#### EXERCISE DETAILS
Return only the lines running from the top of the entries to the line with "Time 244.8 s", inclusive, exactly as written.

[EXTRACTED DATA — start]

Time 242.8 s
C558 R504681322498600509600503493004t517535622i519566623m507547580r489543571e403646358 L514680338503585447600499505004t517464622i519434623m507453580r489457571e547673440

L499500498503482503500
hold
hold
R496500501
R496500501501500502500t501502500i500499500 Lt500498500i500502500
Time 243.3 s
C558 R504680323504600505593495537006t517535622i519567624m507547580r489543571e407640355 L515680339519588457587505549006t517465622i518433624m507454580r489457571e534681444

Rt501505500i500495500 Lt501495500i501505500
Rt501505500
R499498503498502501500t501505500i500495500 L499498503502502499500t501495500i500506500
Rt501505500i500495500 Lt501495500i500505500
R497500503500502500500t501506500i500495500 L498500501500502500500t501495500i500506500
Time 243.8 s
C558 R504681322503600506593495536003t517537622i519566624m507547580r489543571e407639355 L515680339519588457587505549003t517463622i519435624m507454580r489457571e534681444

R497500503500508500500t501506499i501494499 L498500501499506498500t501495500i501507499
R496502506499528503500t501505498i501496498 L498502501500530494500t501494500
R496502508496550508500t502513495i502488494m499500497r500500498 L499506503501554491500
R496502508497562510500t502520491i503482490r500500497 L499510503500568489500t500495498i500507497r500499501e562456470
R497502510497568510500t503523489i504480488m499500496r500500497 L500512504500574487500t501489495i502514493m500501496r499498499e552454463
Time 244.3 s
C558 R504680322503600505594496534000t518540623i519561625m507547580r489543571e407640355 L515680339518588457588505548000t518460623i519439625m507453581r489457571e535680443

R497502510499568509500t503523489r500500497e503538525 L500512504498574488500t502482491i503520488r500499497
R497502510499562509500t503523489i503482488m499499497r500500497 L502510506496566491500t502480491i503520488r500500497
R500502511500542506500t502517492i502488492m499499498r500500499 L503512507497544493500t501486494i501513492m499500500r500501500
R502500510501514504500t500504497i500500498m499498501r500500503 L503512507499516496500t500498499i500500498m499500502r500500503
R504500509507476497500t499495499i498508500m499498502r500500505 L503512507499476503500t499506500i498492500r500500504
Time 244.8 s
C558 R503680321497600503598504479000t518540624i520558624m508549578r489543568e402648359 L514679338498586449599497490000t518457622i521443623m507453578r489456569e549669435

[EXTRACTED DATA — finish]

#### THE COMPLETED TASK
Time 242.8 s
C558 R504681322498600509600503493004t517535622i519566623m507547580r489543571e403646358 L514680338503585447600499505004t517464622i519434623m507453580r489457571e547673440

L499500498503482503500
hold
hold
R496500501
R496500501501500502500t501502500i500499500 Lt500498500i500502500
Time 243.3 s
C558 R504680323504600505593495537006t517535622i519567624m507547580r489543571e407640355 L515680339519588457587505549006t517465622i518433624m507454580r489457571e534681444

Rt501505500i500495500 Lt501495500i501505500
Rt501505500
R499498503498502501500t501505500i500495500 L499498503502502499500t501495500i500506500
Rt501505500i500495500 Lt501495500i500505500
R497500503500502500500t501506500i500495500 L498500501500502500500t501495500i500506500
Time 243.8 s
C558 R504681322503600506593495536003t517537622i519566624m507547580r489543571e407639355 L515680339519588457587505549003t517463622i519435624m507454580r489457571e534681444

R497500503500508500500t501506499i501494499 L498500501499506498500t501495500i501507499
R496502506499528503500t501505498i501496498 L498502501500530494500t501494500
R496502508496550508500t502513495i502488494m499500497r500500498 L499506503501554491500
R496502508497562510500t502520491i503482490r500500497 L499510503500568489500t500495498i500507497r500499501e562456470
R497502510497568510500t503523489i504480488m499500496r500500497 L500512504500574487500t501489495i502514493m500501496r499498499e552454463
Time 244.3 s
C558 R504680322503600505594496534000t518540623i519561625m507547580r489543571e407640355 L515680339518588457588505548000t518460623i519439625m507453581r489457571e535680443

R497502510499568509500t503523489r500500497e503538525 L500512504498574488500t502482491i503520488r500499497
R497502510499562509500t503523489i503482488m499499497r500500497 L502510506496566491500t502480491i503520488r500500497
R500502511500542506500t502517492i502488492m499499498r500500499 L503512507497544493500t501486494i501513492m499500500r500501500
R502500510501514504500t500504497i500500498m499498501r500500503 L503512507499516496500t500498499i500500498m499500502r500500503
R504500509507476497500t499495499i498508500m499498502r500500505 L503512507499476503500t499506500i498492500r500500504
Time 244.8 s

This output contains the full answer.